Si había cambiado de idea y no quería hacerlo con una inexperta, y encima con el riesgo de embarazarla -con todas las consecuencias que eso implicaría-, estaba en su derecho, pero podría haber sido honesto conmigo como lo fui con él, o haberse despedido.

Aún no me recuperaba de ese estado de confusión, cuando sonó el timbre del portero. Acudí a atender dubitativa.

—Estoy de regreso -sonó la voz ronca de Steve a través del aparato.

Presioné el botón y a los dos minutos él golpeaba mi puerta.

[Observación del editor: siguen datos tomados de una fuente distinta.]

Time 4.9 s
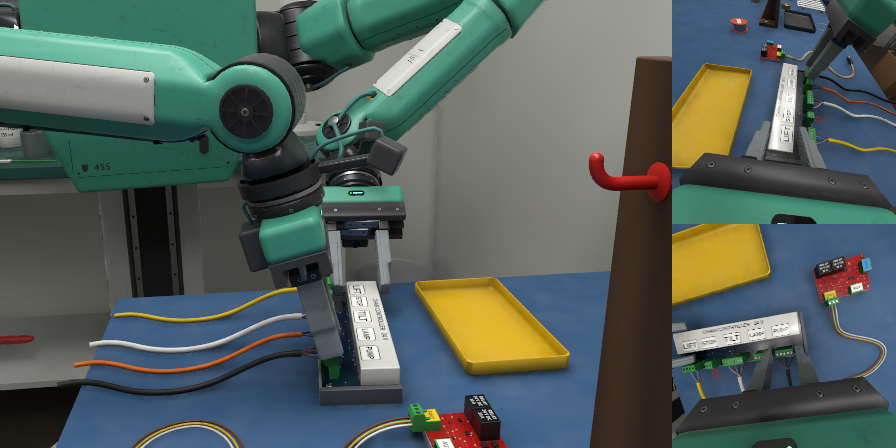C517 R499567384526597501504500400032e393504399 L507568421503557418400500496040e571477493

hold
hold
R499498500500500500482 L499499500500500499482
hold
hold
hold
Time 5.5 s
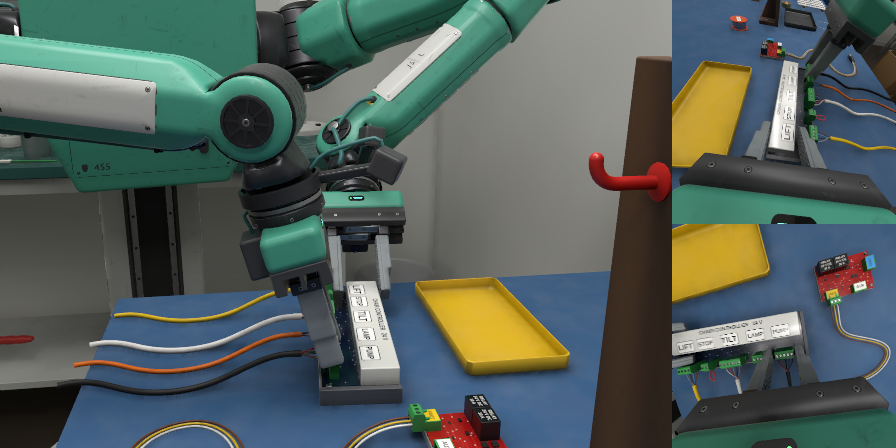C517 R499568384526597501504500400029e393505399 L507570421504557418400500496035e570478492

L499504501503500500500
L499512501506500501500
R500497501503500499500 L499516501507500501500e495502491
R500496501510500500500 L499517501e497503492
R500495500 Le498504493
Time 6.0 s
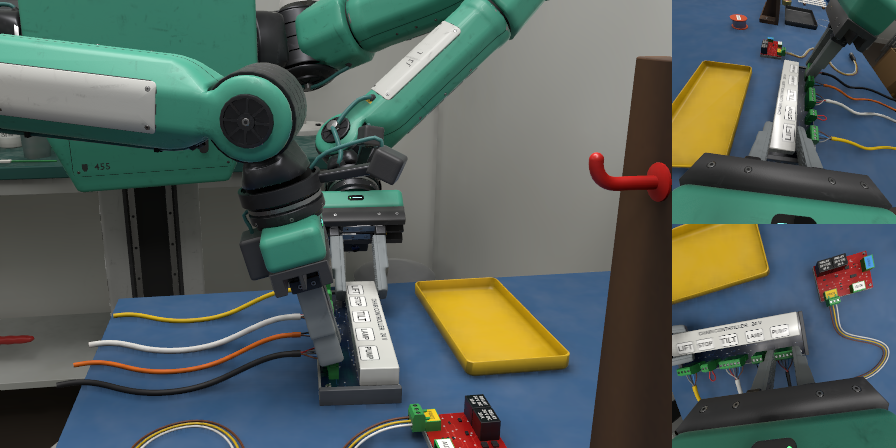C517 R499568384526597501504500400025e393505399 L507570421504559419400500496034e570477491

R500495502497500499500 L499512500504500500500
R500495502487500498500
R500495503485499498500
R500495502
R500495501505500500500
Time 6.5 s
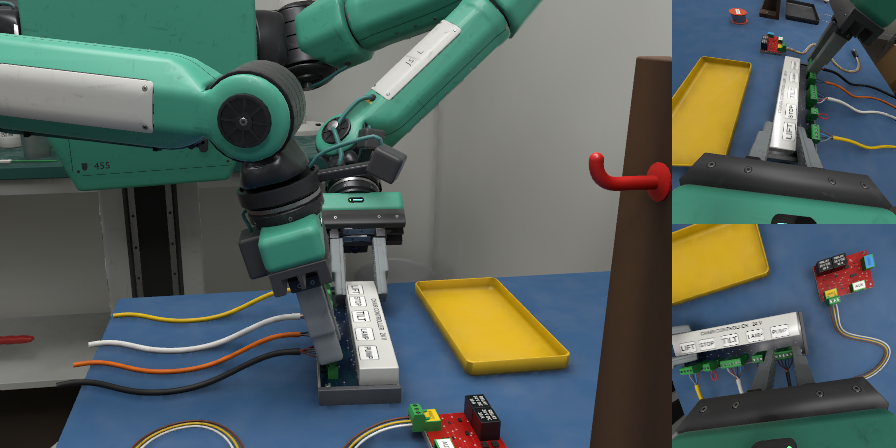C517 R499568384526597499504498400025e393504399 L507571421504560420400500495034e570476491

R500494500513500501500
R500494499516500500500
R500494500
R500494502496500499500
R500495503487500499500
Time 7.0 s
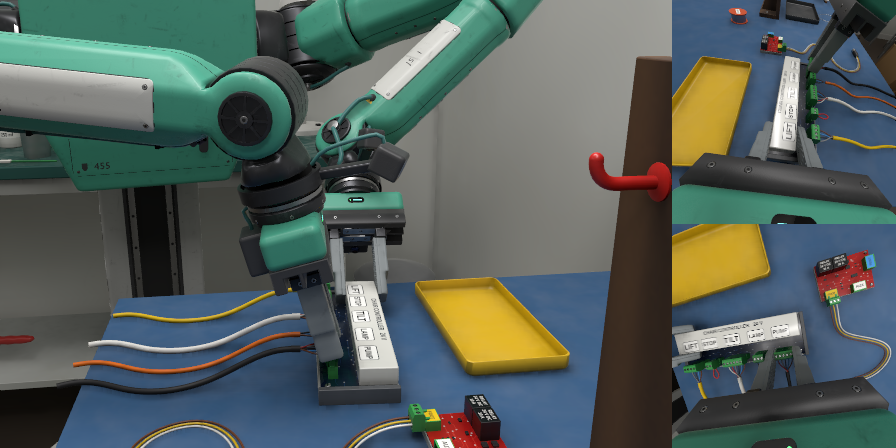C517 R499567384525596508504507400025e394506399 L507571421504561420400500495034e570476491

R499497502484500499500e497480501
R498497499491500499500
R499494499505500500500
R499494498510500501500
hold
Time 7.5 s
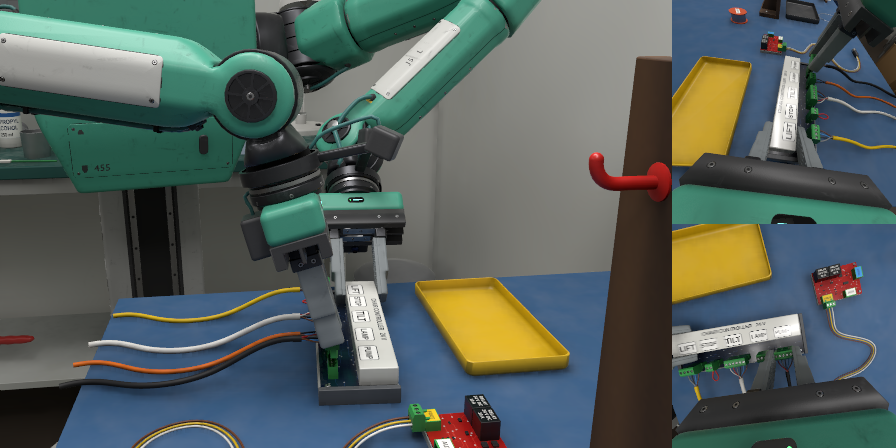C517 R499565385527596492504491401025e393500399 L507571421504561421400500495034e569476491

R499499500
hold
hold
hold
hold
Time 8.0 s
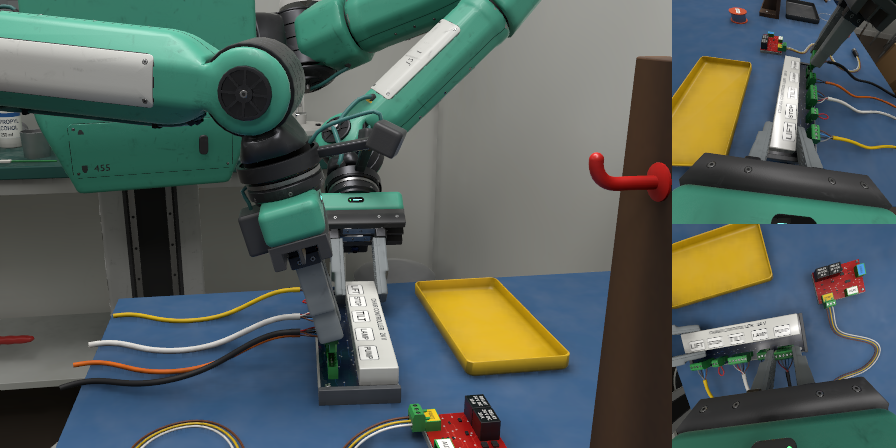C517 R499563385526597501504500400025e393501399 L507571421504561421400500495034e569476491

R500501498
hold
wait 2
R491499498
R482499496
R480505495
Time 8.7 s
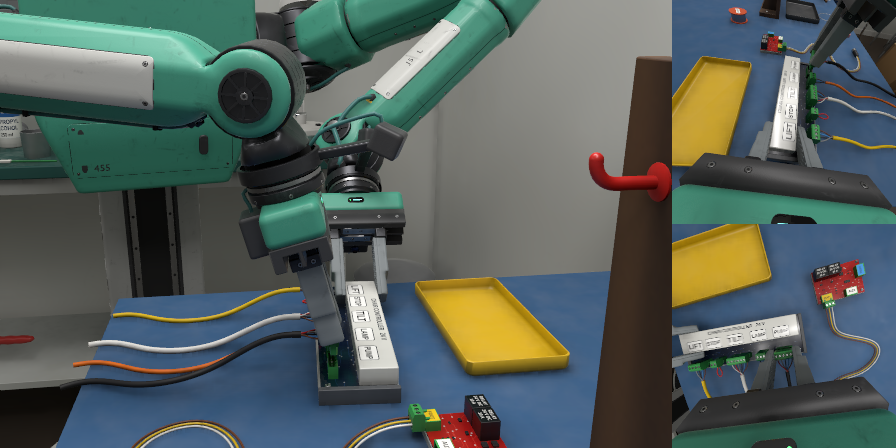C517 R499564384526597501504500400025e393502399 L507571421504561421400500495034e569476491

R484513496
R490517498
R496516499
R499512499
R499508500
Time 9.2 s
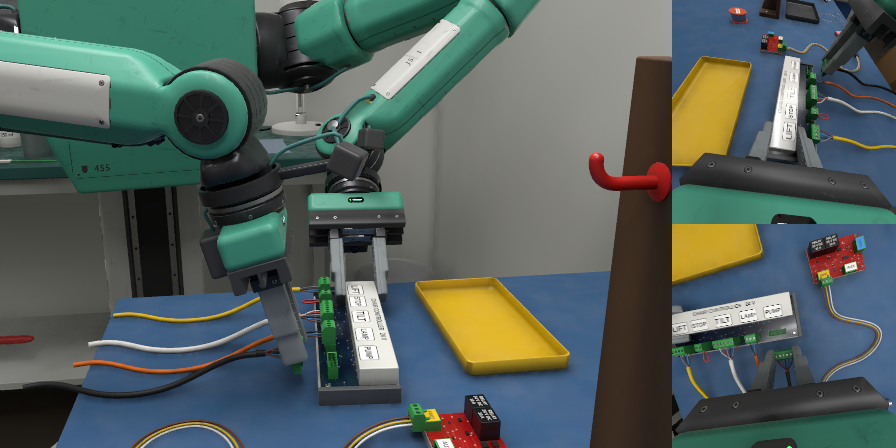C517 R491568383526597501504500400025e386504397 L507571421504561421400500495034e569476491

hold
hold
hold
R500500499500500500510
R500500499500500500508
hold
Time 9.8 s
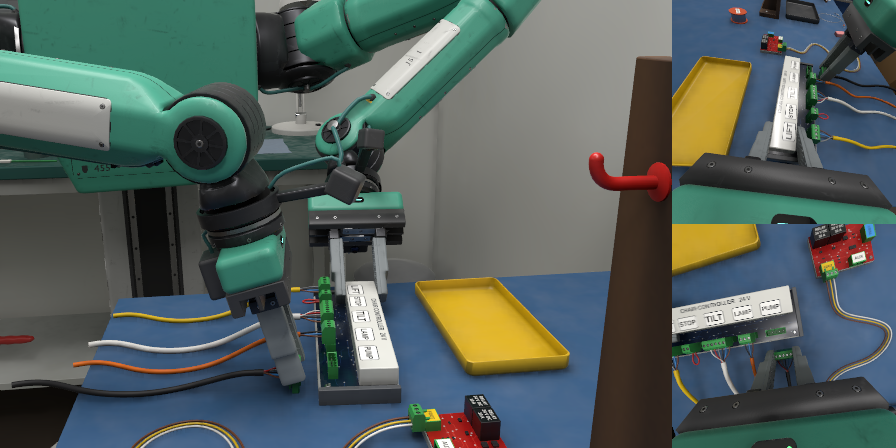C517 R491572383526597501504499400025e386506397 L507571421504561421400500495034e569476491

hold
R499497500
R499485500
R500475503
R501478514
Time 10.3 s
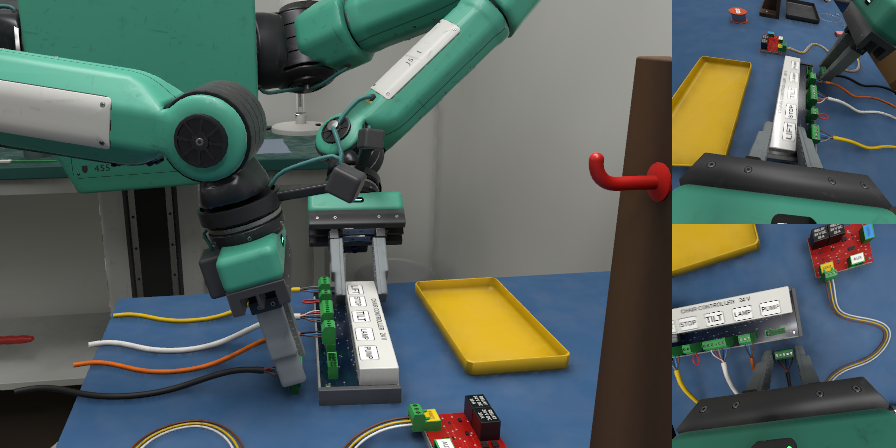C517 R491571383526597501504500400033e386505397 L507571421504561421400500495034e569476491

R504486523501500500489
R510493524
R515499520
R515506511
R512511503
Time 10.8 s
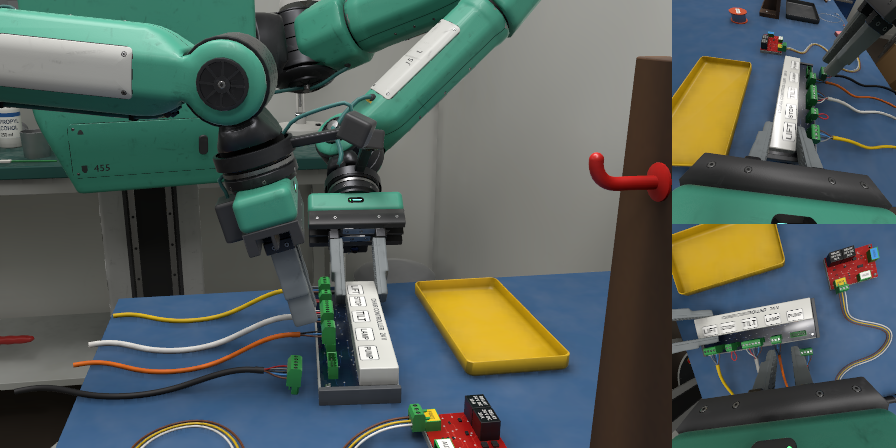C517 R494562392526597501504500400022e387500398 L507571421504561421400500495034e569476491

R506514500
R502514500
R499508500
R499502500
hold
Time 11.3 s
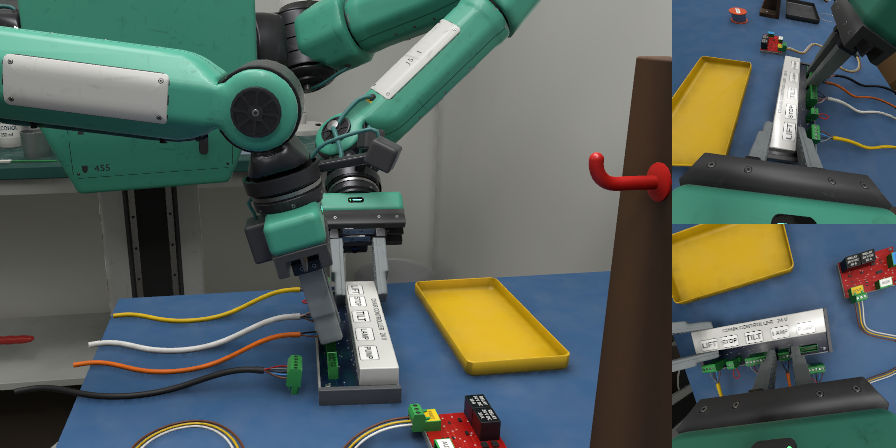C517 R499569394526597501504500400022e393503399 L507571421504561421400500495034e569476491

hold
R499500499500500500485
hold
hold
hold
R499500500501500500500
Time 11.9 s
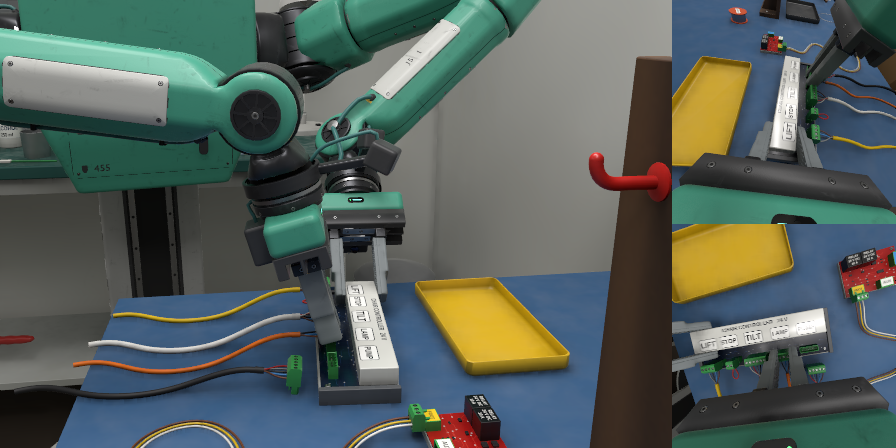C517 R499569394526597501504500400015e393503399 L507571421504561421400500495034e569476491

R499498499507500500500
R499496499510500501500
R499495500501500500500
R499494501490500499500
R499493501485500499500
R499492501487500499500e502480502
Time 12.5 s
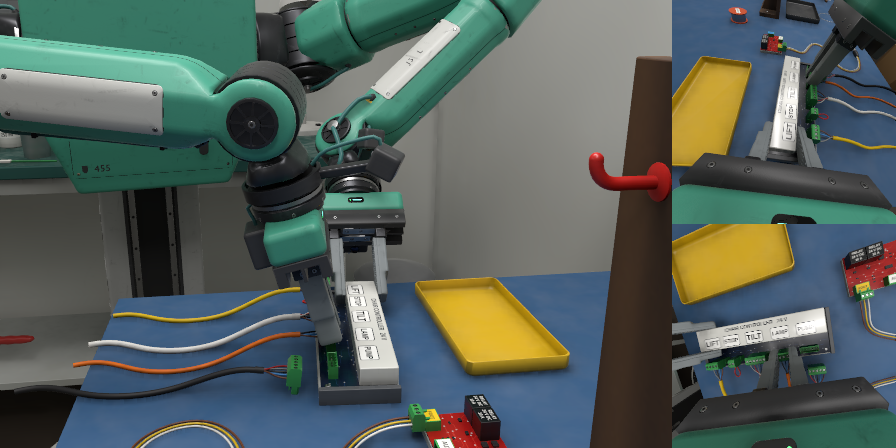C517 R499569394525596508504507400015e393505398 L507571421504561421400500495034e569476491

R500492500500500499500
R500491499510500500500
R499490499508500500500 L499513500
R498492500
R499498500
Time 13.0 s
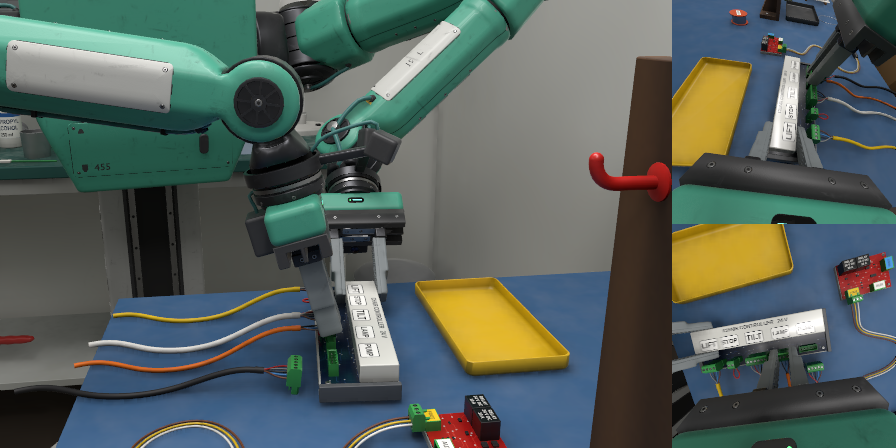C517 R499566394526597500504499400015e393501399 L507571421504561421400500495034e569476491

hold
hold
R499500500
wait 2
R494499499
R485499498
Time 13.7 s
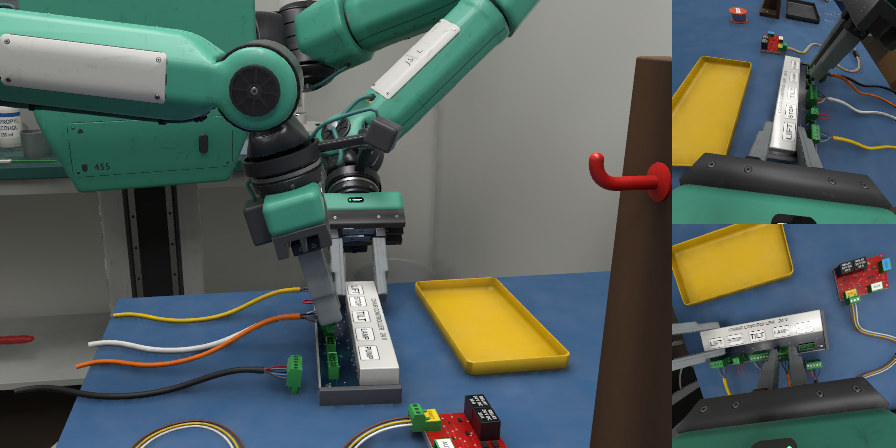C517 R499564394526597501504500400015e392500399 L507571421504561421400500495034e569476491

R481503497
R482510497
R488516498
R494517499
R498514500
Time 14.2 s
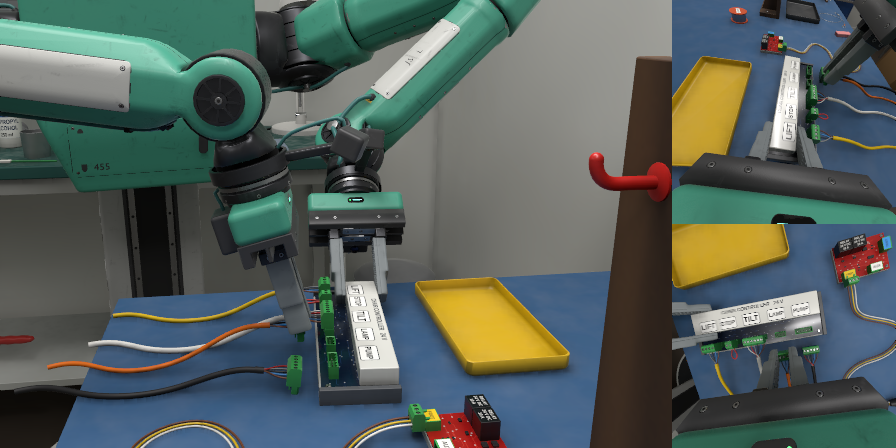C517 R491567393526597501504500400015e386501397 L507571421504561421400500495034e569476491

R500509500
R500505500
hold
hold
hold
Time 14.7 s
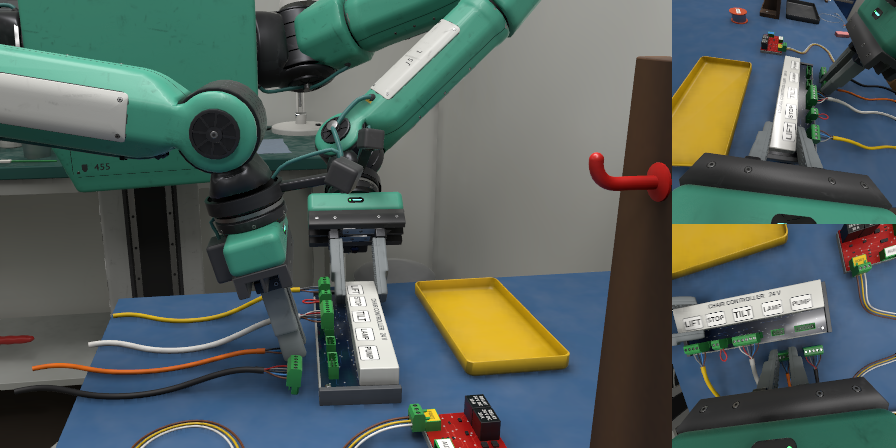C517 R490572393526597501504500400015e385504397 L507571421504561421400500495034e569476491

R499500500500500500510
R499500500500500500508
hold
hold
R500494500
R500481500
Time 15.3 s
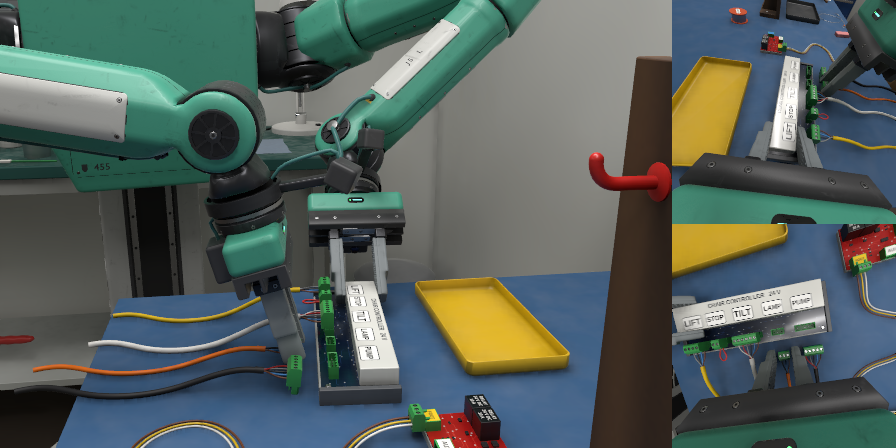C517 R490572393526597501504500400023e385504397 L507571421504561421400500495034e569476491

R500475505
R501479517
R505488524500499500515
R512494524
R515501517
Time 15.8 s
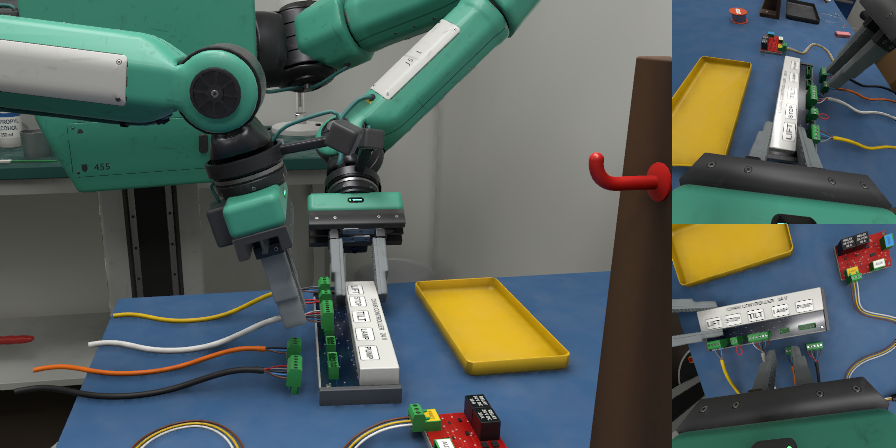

—Había visto una farmacia en la otra cuadra -me dijo, mostrándome la caja de condones que acaba de comprar y con esa sonrisa perfecta que nunca dejaba de quitarme el aliento.

Entonces tomé su mano y, dispuesta a no permitir que ningún otro evento nos interrumpiera, lo conduje a mi cuarto.

Una vez allí, lo dejé hacer. Lo dejé quitarme suavemente la ropa; lo dejé recorrer mi piel con sus dedos de fuego; lo dejé recorrer con su boca húmeda todo mi cuerpo, lo dejé entrar en mí una y otra y otra vez… y cuando por fin explotamos en éxtasis, lo dejé permanecer sobre mí sólo para sentir su peso, tratando de eternizar esa única primera vez con el hombre que había esperado toda mi vida y que había anclado en mi corazón desde hacía algún tiempo.